Penn Kemp, BA’66, CertEd’68
Poet Laureate, playwright, novelist, and sound poet.
The London Arts Council named Kemp as Poet Laureate in September, and she will serve a one-year term. Her mission for the next 12 months: spreading poetry in as many ways as possible, from the streets to the libraries to the schools.
With 25 books, 10 CDs and a 40-year performing career, Kemp has enjoyed a long history of bringing poetry to the people. And the London native has made a name for herself far beyond the Forest City. With writer residencies in India and Brazil, as well as performances at arts festivals in Scotland, Germany and England, Kemp has transported her literary gifts around the globe. The world has been touched by her talent, and Kemp, herself, has grown as an artist.
“With all my travels I increased my awareness of language and my immersion into cultures not my own,” said Kemp, whose works have been translated into French, Spanish, Portuguese and many others.
She cites Brazil as the country that has most deeply embraced her poetry. Their fondness for her work remains somewhat of a mystery, but she reminisces with fondness about the time she spent there in 2003, shortly after her mother passed away. The occasion was a conference for Canadianistas -- students of Canadian literature – and it offered Kemp the opportunity to perform, lecture and workshop with locals in various universities throughout the country – including the deep Amazon.
“My overwhelming impression was that people were so excited to work with a real live Canadian writer. I’d be put on a train at midnight and woken up at 6 a.m. and passed from person to person,” Kemp recalled.
She found that same literary enthusiasm in India. As writer-in-residence at the University of Mumbai (1995 and 1999), Kemp was sent to colleges and universities in the state of Gujarat. She also met one woman who did her PhD – a feminist critique of writing and the body -- using Kemp’s works as examples.
“A lot of my work has been translated into various Indian languages, and that was extraordinary. I would hear my poem in Hindi and the rhythm would be the same. I remember conducting a sound orchestra of professors and students. I was doing it in English; they were doing it in Hindi.”
Canadian works are often more celebrated abroad than in our own borders, and in India Kemp experienced firsthand the respect that foreigners had for her poetry.
“Canadian literature is revered throughout the world as being fascinating and innovative,” she said. “It’s the whole colonial thing as well. There were lots of discussions about Colonialism, urban degradation. The typical Indian could relate to being part of the Commonwealth.”
Another quality that endeared Kemp to her Indian colleagues was her knowledge of Hinduism and her practice of Buddhism.

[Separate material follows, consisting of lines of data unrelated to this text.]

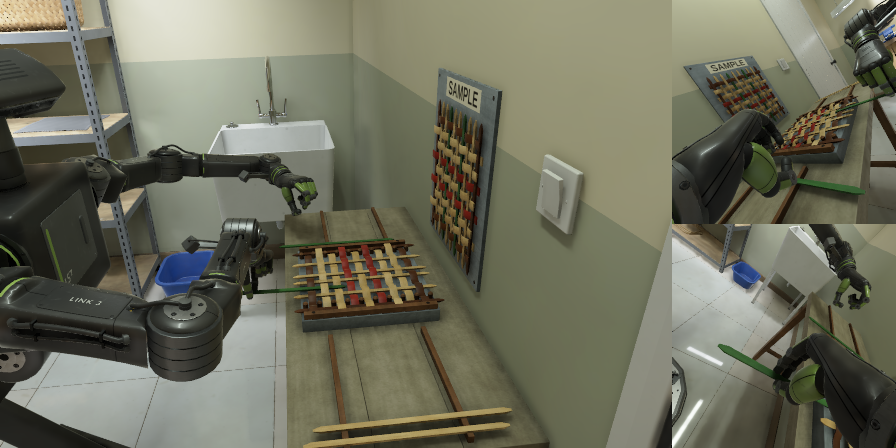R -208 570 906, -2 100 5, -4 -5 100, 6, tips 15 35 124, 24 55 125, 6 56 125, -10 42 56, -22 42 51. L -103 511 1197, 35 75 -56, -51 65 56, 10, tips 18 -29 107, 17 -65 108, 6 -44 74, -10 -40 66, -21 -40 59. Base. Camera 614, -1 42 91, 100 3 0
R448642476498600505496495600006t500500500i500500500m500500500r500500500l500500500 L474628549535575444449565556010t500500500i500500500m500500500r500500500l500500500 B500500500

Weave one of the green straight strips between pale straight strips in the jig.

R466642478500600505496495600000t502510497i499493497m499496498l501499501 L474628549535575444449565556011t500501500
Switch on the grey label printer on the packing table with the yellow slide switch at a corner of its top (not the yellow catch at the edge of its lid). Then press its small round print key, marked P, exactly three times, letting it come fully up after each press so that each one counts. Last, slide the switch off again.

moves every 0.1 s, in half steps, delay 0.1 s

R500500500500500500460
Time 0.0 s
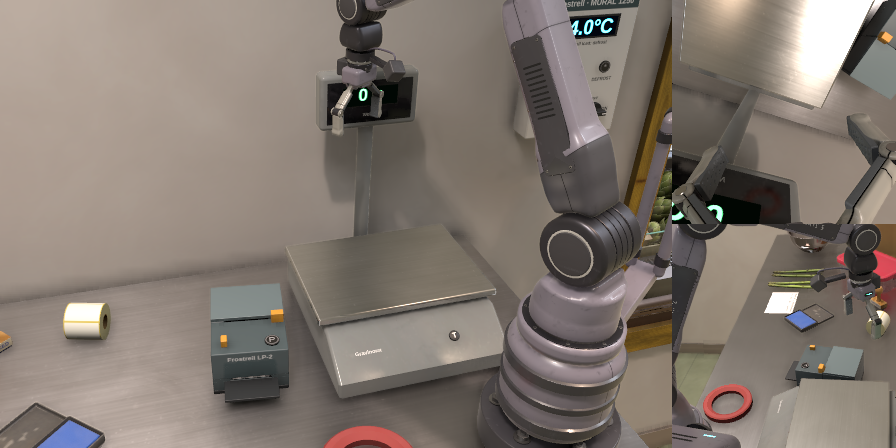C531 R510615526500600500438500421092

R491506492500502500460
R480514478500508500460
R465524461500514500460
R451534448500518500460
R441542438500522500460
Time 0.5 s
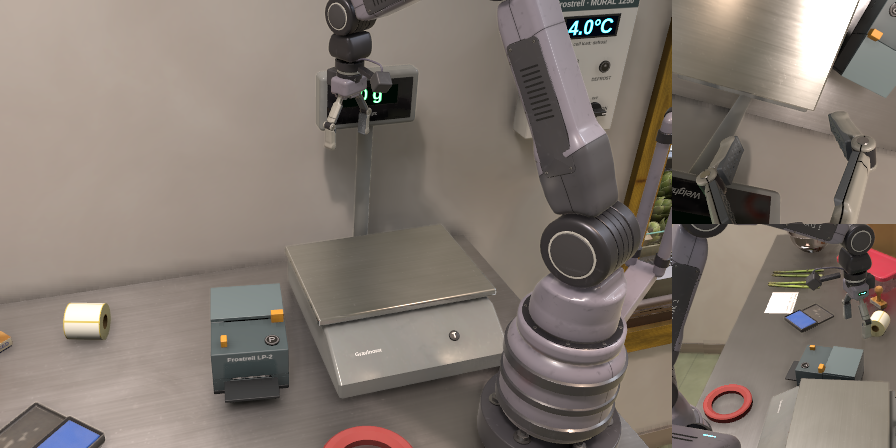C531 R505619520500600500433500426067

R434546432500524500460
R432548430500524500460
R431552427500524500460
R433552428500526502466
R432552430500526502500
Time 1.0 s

“I was much more involved with the locals,” she said. “Most visiting scholars would fly in and out, but I stayed.”
Living in India also exposed Kemp to a different way of living and being in the world. Theirs is a philosophy that embraces the chaos of life, she said, instead of resisting it.

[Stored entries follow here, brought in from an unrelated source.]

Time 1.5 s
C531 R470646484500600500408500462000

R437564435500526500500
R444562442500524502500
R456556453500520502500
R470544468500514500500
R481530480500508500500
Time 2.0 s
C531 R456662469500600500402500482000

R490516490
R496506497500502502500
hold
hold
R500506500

“I was recently at the Tibetan Centre in Toronto, watching the Dalai Lama, and it was complete chaos. But I was able to just sit and relax with it. I have a lot more patience. The Western mind tries to fix things.”

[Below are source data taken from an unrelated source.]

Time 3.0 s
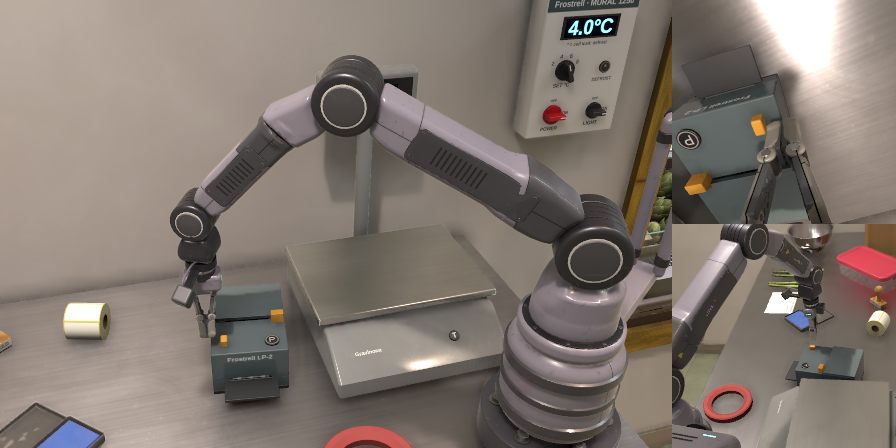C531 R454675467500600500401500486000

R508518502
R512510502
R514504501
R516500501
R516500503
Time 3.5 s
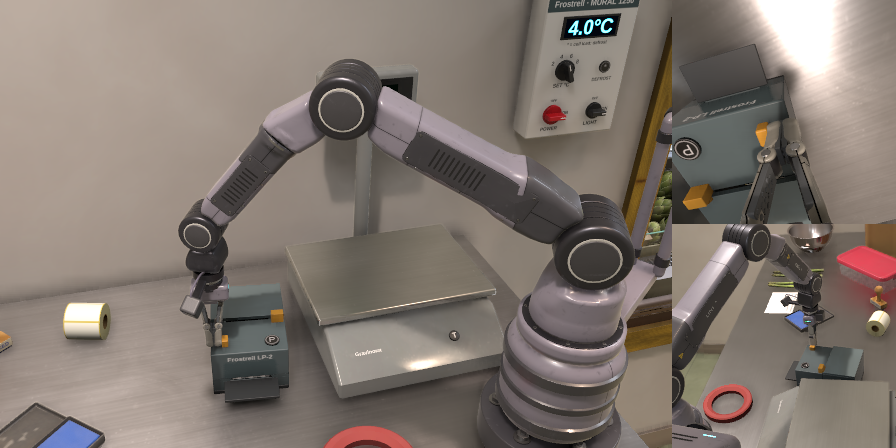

Kemp has a long association with The University of Western Ontario. In 1966 she graduated with an honours degree in English Language and Literature and in 1968 she earned a teaching certificate from Althouse College. Her radio show, Gathering Voices, airs every second Wednesday on CHRW Radio, and features interviews with writers as well as Kemp’s sound operas. Born from her desire to lift poetry off the page and to the stage, sound operas combine text, voice, music and computer manipulation.
“Writing is a solitary work, so it’s a great joy to collaborate with musicians, dancers and multimedia/visual artists in this new form I call sound opera.”
Last year Kemp was Western’s writer-in-residence, a position that saw her interface with both Western students and the London community.
“It’s been inspiring to return to my alma mater,” she said. “I was especially pleased that so many folks returned for a second or third consultation, as it was gratifying to see their progress over the year.”
There is no finer example of Kemp’s international appeal than her Poem for Peace in Many Voices. With 128 translations, ranging from ancient Egyptian to Ojibway -- and more being added each year -- the poem continues to be a work in progress that captivates listeners. Kemp proudly calls herself an activist poet, dedicating herself to political, social and environmental issues. Her project during her residency was the DVD Luminous Entrance: A Sound Opera for Climate Change.
“Poetry in performance is the way I spread the word for the arts and inspire action to support them. A poem can transform people’s lives or contribute to a shift in consciousness and of ideals.”